Melanoma is a type of skin cancer, the most dangerous one with over 200,000 new cases in the United States annually.
Background: Melanoma can affect a wide range of people and can be affected by different risk factors, although the exact cause is unknown. There are several diagnosis methods currently used by doctors in a traditional method of diagnosis. These methods of diagnosis come with different disadvantages and drawbacks, therefore, decreasing the accuracy and effectiveness of the diagnosis. The drawbacks that occur with the traditional, manual diagnosis are misdiagnosis of melanoma, low accuracy in diagnosis, the abundance of time, and human errors. The automation of melanoma diagnosis can benefit many people, both doctors, and patients, in several different ways.

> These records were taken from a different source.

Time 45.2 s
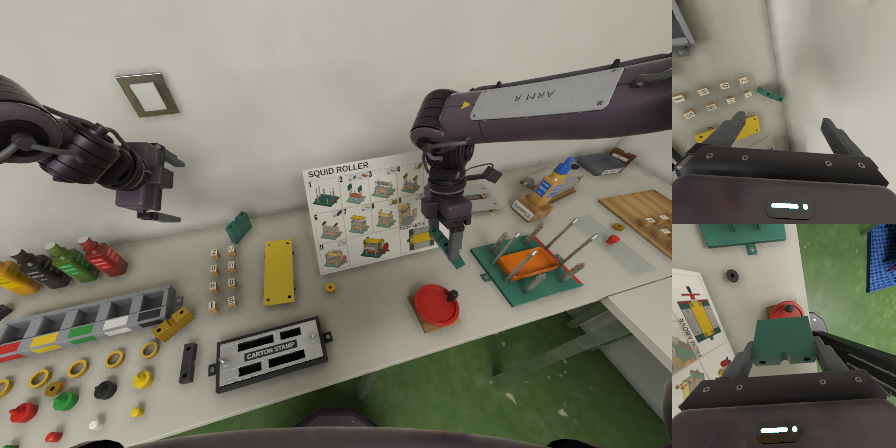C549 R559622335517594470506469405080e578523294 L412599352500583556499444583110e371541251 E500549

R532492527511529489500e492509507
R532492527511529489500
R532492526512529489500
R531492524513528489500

Methods: The usage of new technologies, such as Artificial Intelligence, can increase the effectiveness and accuracy of diagnosis. This paper proposes an Artificial Intelligence and Deep Learning model that diagnoses melanoma with more accuracy and less time at an early stage. It is essentially a mobile application that can be integrated with a handheld dermatoscope to capture dermoscopy images to diagnose melanoma using the pre-trained Machine Learning model. The pre-trained model uses several images in order to produce accurate and effective results.
Results: The model has a 99% accuracy rate and can produce results of the diagnosis within a few seconds of time.
Conclusions: This method of diagnosis can eliminate manual errors in diagnosis and can also reduce the several weeks of wait time needed for manual melanoma diagnosis results.